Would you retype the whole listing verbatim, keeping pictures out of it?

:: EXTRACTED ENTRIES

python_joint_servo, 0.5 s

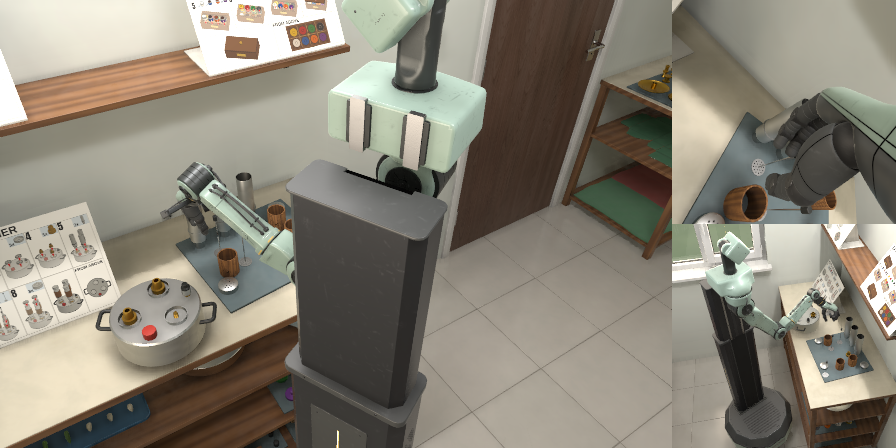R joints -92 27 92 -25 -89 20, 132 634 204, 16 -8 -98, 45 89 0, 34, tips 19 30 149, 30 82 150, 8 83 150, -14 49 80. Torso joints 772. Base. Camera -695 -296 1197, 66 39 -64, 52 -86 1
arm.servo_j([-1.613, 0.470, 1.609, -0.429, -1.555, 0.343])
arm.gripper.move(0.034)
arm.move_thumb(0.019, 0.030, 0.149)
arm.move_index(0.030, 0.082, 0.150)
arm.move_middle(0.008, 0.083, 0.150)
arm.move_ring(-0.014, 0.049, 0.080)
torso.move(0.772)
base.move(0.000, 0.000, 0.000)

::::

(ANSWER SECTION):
python_joint_servo, 0.5 s

R joints -92 27 92 -25 -89 20, 132 634 204, 16 -8 -98, 45 89 0, 34, tips 19 30 149, 30 82 150, 8 83 150, -14 49 80. Torso joints 772. Base. Camera -695 -296 1197, 66 39 -64, 52 -86 1
arm.servo_j([-1.613, 0.470, 1.609, -0.429, -1.555, 0.343])
arm.gripper.move(0.034)
arm.move_thumb(0.019, 0.030, 0.149)
arm.move_index(0.030, 0.082, 0.150)
arm.move_middle(0.008, 0.083, 0.150)
arm.move_ring(-0.014, 0.049, 0.080)
torso.move(0.772)
base.move(0.000, 0.000, 0.000)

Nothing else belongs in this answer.